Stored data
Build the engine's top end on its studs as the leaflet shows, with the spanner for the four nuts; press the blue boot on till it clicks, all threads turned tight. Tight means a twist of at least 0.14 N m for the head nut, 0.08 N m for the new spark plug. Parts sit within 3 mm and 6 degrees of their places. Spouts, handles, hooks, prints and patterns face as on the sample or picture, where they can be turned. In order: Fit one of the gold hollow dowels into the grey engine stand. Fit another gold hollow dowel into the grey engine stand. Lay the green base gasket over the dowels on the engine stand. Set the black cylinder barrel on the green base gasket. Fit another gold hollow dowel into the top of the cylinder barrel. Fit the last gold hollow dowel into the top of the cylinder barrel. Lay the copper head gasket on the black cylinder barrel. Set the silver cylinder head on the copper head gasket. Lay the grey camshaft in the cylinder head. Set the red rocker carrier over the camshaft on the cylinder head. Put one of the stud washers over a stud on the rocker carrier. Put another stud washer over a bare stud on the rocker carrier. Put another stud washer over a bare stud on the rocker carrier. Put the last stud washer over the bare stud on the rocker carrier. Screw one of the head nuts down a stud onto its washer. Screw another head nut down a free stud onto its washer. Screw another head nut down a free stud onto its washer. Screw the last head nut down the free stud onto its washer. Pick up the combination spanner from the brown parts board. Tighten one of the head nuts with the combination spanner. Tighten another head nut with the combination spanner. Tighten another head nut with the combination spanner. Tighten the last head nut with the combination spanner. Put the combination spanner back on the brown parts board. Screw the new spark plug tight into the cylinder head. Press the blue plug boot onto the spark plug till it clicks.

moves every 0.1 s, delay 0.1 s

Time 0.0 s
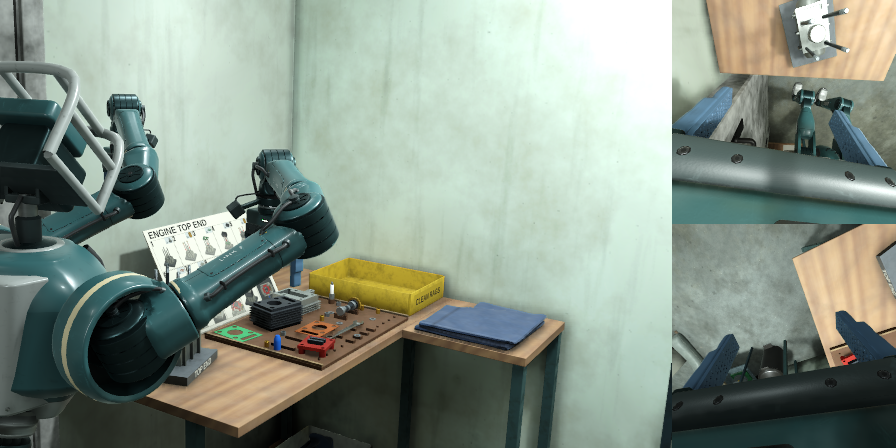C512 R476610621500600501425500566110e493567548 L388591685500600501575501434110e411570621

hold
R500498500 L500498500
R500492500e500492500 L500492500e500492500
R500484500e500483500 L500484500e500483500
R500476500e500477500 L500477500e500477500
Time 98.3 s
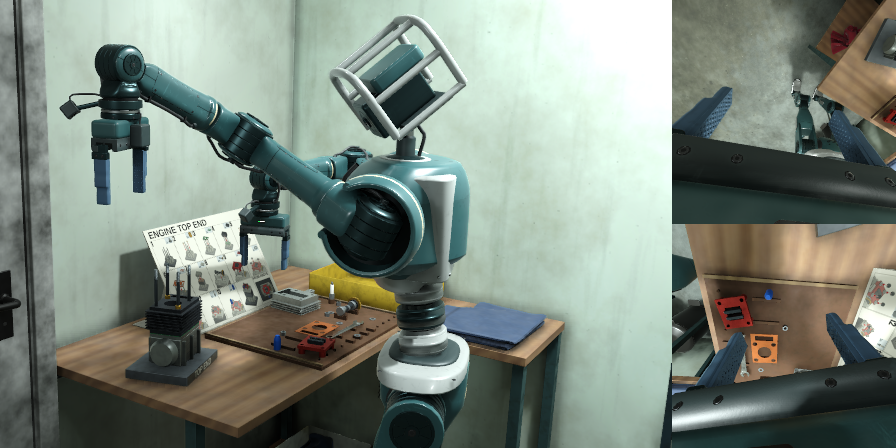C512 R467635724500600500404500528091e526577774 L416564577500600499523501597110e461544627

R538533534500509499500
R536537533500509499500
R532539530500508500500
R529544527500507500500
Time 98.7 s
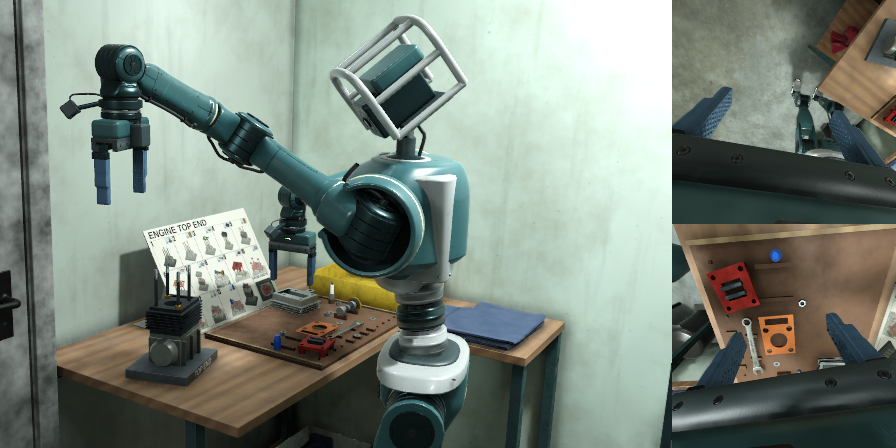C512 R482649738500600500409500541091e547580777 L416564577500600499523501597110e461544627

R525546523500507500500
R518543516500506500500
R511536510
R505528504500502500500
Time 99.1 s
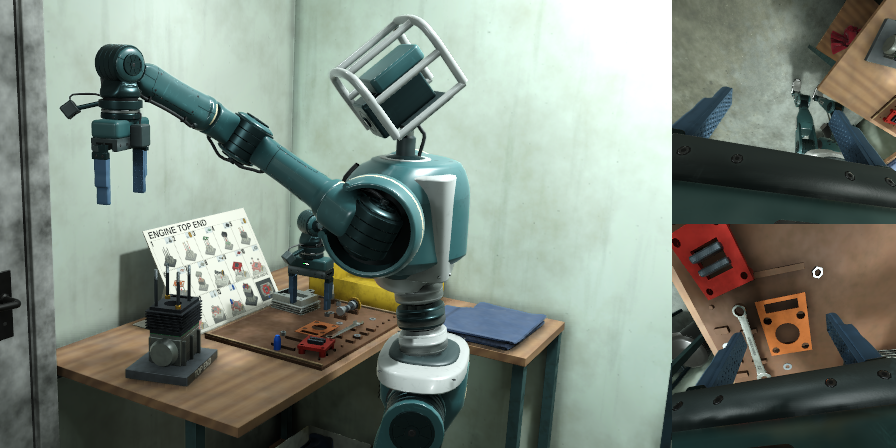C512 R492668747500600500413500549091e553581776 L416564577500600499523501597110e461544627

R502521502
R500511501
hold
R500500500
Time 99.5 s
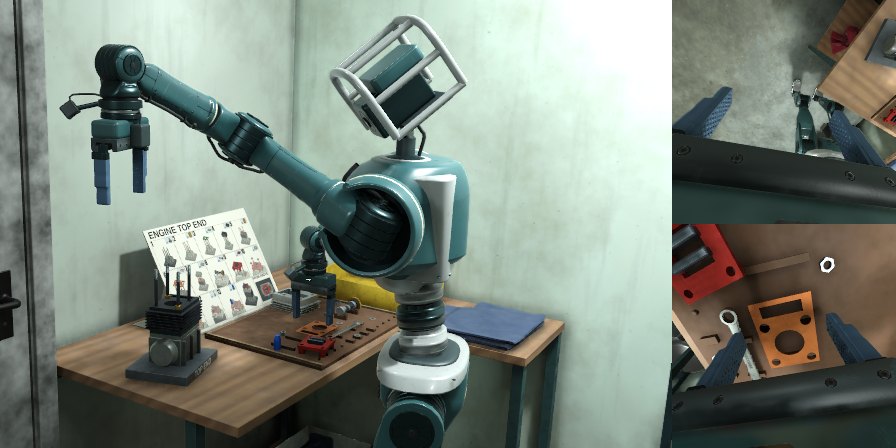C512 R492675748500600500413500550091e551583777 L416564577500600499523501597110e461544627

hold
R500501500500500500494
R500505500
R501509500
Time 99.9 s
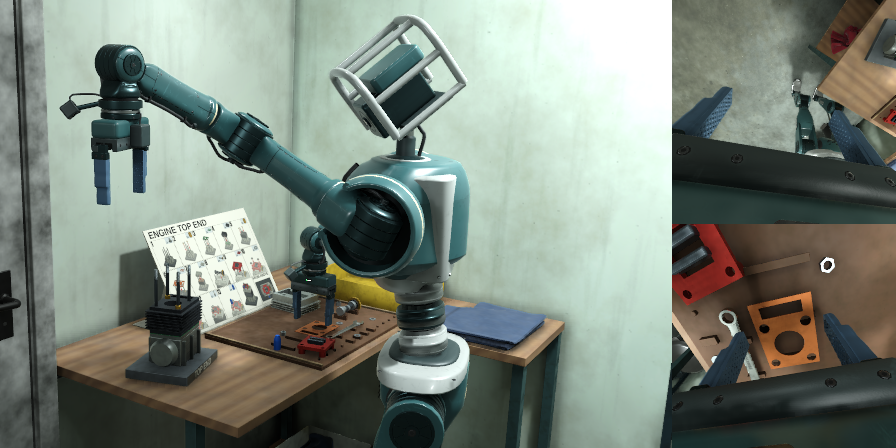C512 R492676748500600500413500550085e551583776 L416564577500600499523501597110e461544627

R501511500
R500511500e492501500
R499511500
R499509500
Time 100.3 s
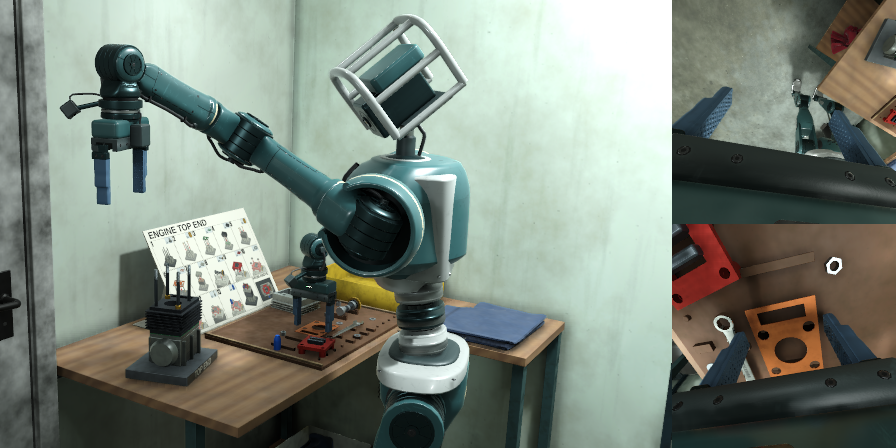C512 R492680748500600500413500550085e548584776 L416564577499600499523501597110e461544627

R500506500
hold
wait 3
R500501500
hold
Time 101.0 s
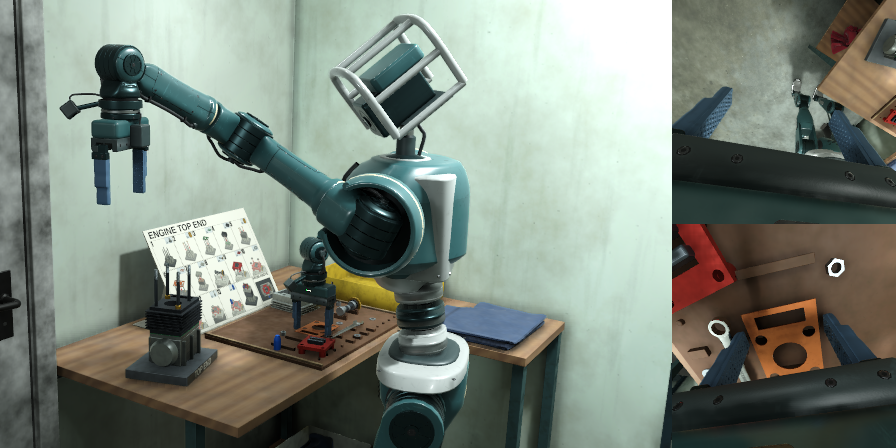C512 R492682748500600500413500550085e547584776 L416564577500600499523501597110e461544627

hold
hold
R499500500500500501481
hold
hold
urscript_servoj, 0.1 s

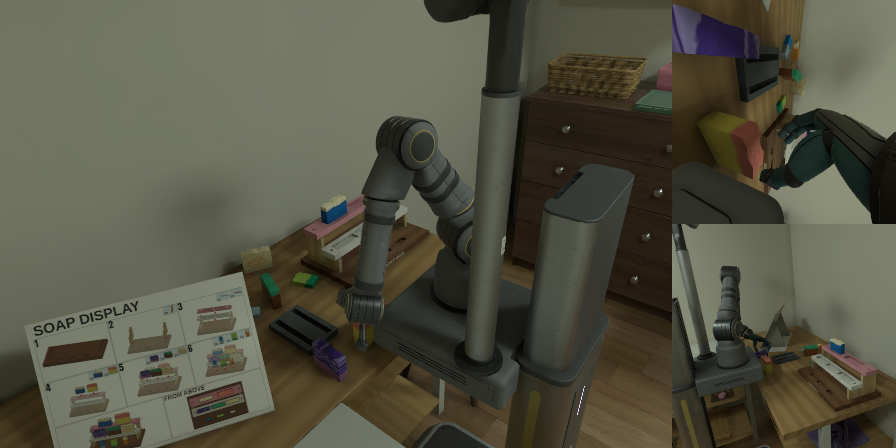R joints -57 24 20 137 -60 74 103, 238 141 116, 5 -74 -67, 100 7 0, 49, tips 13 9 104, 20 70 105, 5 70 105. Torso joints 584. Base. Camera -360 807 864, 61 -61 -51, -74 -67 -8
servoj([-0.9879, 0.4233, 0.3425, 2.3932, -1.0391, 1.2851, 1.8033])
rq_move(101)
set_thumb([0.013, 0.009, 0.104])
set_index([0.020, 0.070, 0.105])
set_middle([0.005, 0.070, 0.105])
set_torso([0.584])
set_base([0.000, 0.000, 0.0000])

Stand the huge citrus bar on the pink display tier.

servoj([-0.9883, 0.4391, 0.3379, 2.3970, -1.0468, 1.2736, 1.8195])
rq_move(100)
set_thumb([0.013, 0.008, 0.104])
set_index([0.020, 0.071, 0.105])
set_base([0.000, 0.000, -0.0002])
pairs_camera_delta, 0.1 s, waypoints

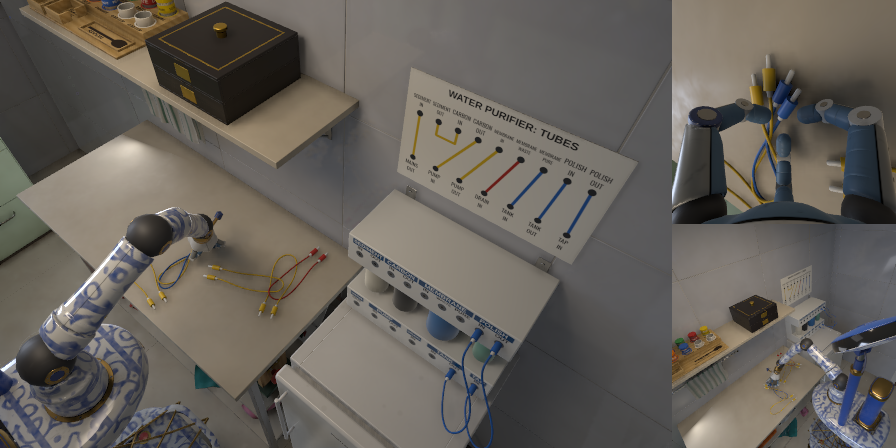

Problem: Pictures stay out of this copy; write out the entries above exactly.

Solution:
Build the engine's top end on its studs as the leaflet shows, with the spanner for the four nuts; press the blue boot on till it clicks, all threads turned tight. Tight means a twist of at least 0.14 N m for the head nut, 0.08 N m for the new spark plug. Parts sit within 3 mm and 6 degrees of their places. Spouts, handles, hooks, prints and patterns face as on the sample or picture, where they can be turned. In order: Fit one of the gold hollow dowels into the grey engine stand. Fit another gold hollow dowel into the grey engine stand. Lay the green base gasket over the dowels on the engine stand. Set the black cylinder barrel on the green base gasket. Fit another gold hollow dowel into the top of the cylinder barrel. Fit the last gold hollow dowel into the top of the cylinder barrel. Lay the copper head gasket on the black cylinder barrel. Set the silver cylinder head on the copper head gasket. Lay the grey camshaft in the cylinder head. Set the red rocker carrier over the camshaft on the cylinder head. Put one of the stud washers over a stud on the rocker carrier. Put another stud washer over a bare stud on the rocker carrier. Put another stud washer over a bare stud on the rocker carrier. Put the last stud washer over the bare stud on the rocker carrier. Screw one of the head nuts down a stud onto its washer. Screw another head nut down a free stud onto its washer. Screw another head nut down a free stud onto its washer. Screw the last head nut down the free stud onto its washer. Pick up the combination spanner from the brown parts board. Tighten one of the head nuts with the combination spanner. Tighten another head nut with the combination spanner. Tighten another head nut with the combination spanner. Tighten the last head nut with the combination spanner. Put the combination spanner back on the brown parts board. Screw the new spark plug tight into the cylinder head. Press the blue plug boot onto the spark plug till it clicks.

moves every 0.1 s, delay 0.1 s

Time 0.0 s
C512 R476610621500600501425500566110e493567548 L388591685500600501575501434110e411570621

hold
R500498500 L500498500
R500492500e500492500 L500492500e500492500
R500484500e500483500 L500484500e500483500
R500476500e500477500 L500477500e500477500
Time 98.3 s
C512 R467635724500600500404500528091e526577774 L416564577500600499523501597110e461544627

R538533534500509499500
R536537533500509499500
R532539530500508500500
R529544527500507500500
Time 98.7 s
C512 R482649738500600500409500541091e547580777 L416564577500600499523501597110e461544627

R525546523500507500500
R518543516500506500500
R511536510
R505528504500502500500
Time 99.1 s
C512 R492668747500600500413500549091e553581776 L416564577500600499523501597110e461544627

R502521502
R500511501
hold
R500500500
Time 99.5 s
C512 R492675748500600500413500550091e551583777 L416564577500600499523501597110e461544627

hold
R500501500500500500494
R500505500
R501509500
Time 99.9 s
C512 R492676748500600500413500550085e551583776 L416564577500600499523501597110e461544627

R501511500
R500511500e492501500
R499511500
R499509500
Time 100.3 s
C512 R492680748500600500413500550085e548584776 L416564577499600499523501597110e461544627

R500506500
hold
wait 3
R500501500
hold
Time 101.0 s
C512 R492682748500600500413500550085e547584776 L416564577500600499523501597110e461544627

hold
hold
R499500500500500501481
hold
hold
urscript_servoj, 0.1 s

R joints -57 24 20 137 -60 74 103, 238 141 116, 5 -74 -67, 100 7 0, 49, tips 13 9 104, 20 70 105, 5 70 105. Torso joints 584. Base. Camera -360 807 864, 61 -61 -51, -74 -67 -8
servoj([-0.9879, 0.4233, 0.3425, 2.3932, -1.0391, 1.2851, 1.8033])
rq_move(101)
set_thumb([0.013, 0.009, 0.104])
set_index([0.020, 0.070, 0.105])
set_middle([0.005, 0.070, 0.105])
set_torso([0.584])
set_base([0.000, 0.000, 0.0000])

Stand the huge citrus bar on the pink display tier.

servoj([-0.9883, 0.4391, 0.3379, 2.3970, -1.0468, 1.2736, 1.8195])
rq_move(100)
set_thumb([0.013, 0.008, 0.104])
set_index([0.020, 0.071, 0.105])
set_base([0.000, 0.000, -0.0002])
pairs_camera_delta, 0.1 s, waypoints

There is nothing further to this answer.